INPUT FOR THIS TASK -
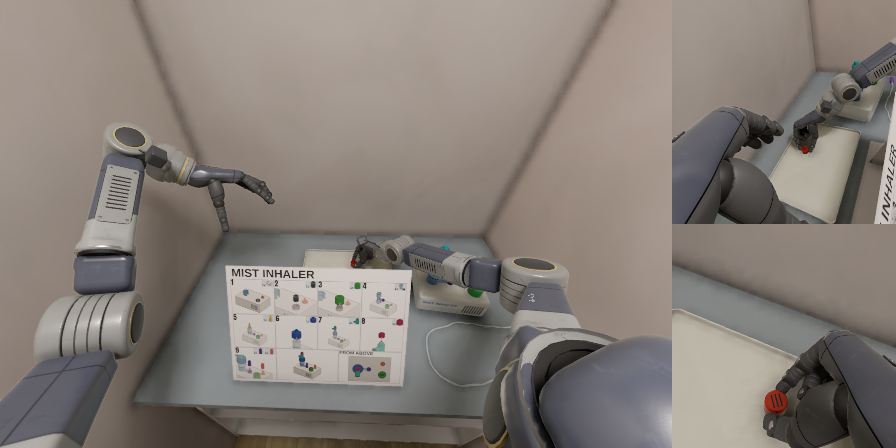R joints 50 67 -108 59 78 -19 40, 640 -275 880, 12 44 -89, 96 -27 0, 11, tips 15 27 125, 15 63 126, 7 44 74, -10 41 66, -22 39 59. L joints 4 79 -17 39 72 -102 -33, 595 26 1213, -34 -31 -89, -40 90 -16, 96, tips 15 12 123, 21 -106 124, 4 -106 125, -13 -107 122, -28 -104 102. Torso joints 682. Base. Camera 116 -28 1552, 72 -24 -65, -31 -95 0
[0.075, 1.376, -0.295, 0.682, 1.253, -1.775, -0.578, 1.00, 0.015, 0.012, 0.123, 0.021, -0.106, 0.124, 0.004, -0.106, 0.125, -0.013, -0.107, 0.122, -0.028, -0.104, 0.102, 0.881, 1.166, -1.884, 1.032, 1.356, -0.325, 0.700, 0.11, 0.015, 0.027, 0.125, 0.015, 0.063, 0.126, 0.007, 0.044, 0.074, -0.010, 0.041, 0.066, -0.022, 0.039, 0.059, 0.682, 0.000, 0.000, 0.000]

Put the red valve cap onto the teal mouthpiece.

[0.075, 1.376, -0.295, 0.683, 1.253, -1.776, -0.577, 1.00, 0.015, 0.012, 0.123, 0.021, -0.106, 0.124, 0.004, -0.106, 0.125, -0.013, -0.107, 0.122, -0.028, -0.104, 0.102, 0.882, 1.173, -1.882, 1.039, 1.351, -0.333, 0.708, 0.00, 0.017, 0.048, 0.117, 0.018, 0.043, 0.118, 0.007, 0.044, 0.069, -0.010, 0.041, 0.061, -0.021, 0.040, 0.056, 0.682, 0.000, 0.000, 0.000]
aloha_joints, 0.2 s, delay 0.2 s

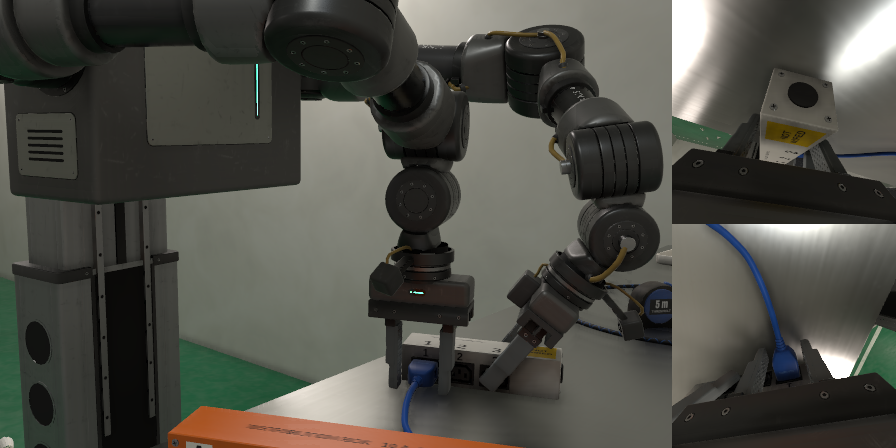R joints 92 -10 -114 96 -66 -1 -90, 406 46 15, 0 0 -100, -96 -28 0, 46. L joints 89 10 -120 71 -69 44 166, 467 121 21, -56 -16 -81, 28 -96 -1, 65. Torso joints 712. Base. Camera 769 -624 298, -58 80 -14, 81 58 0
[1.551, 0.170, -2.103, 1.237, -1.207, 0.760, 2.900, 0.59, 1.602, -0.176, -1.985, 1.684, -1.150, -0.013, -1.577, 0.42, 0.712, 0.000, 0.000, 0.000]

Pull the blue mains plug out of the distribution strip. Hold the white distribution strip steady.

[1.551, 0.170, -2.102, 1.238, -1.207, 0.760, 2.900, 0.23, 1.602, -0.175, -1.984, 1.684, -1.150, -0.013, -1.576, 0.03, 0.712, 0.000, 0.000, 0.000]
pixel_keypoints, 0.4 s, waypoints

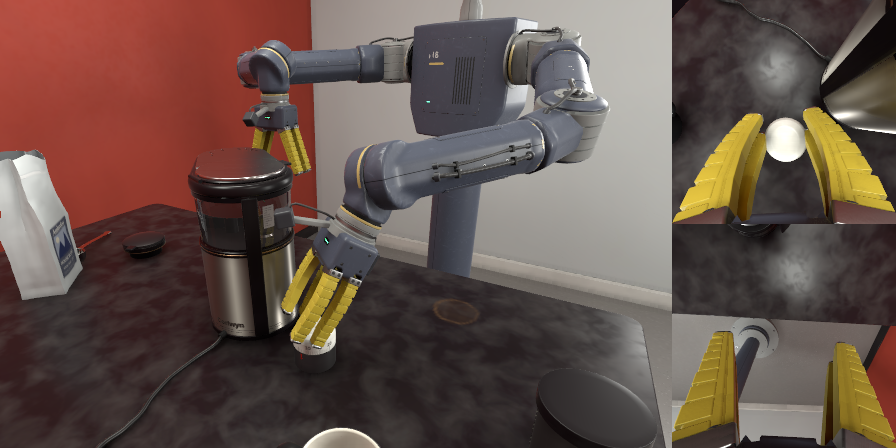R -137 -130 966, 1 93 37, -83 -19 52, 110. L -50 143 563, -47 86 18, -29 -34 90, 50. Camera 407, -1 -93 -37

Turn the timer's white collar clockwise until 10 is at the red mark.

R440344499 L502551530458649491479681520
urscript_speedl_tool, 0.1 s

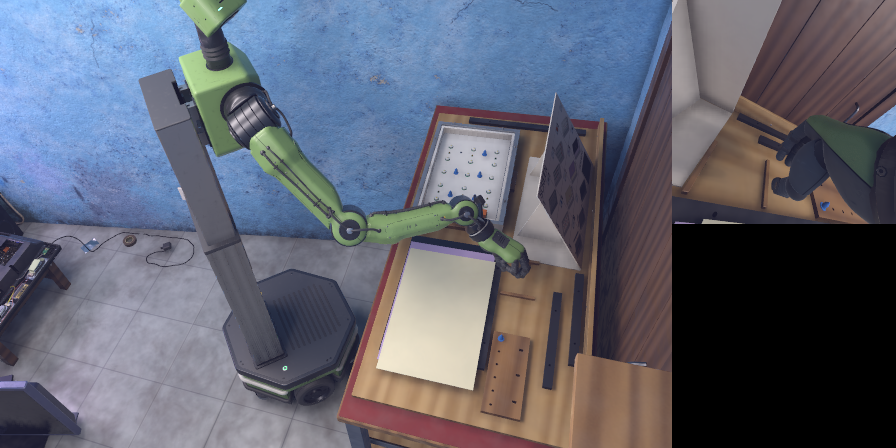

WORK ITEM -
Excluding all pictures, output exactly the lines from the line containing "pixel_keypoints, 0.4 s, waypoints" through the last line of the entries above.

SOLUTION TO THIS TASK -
pixel_keypoints, 0.4 s, waypoints

R -137 -130 966, 1 93 37, -83 -19 52, 110. L -50 143 563, -47 86 18, -29 -34 90, 50. Camera 407, -1 -93 -37

Turn the timer's white collar clockwise until 10 is at the red mark.

R440344499 L502551530458649491479681520
urscript_speedl_tool, 0.1 s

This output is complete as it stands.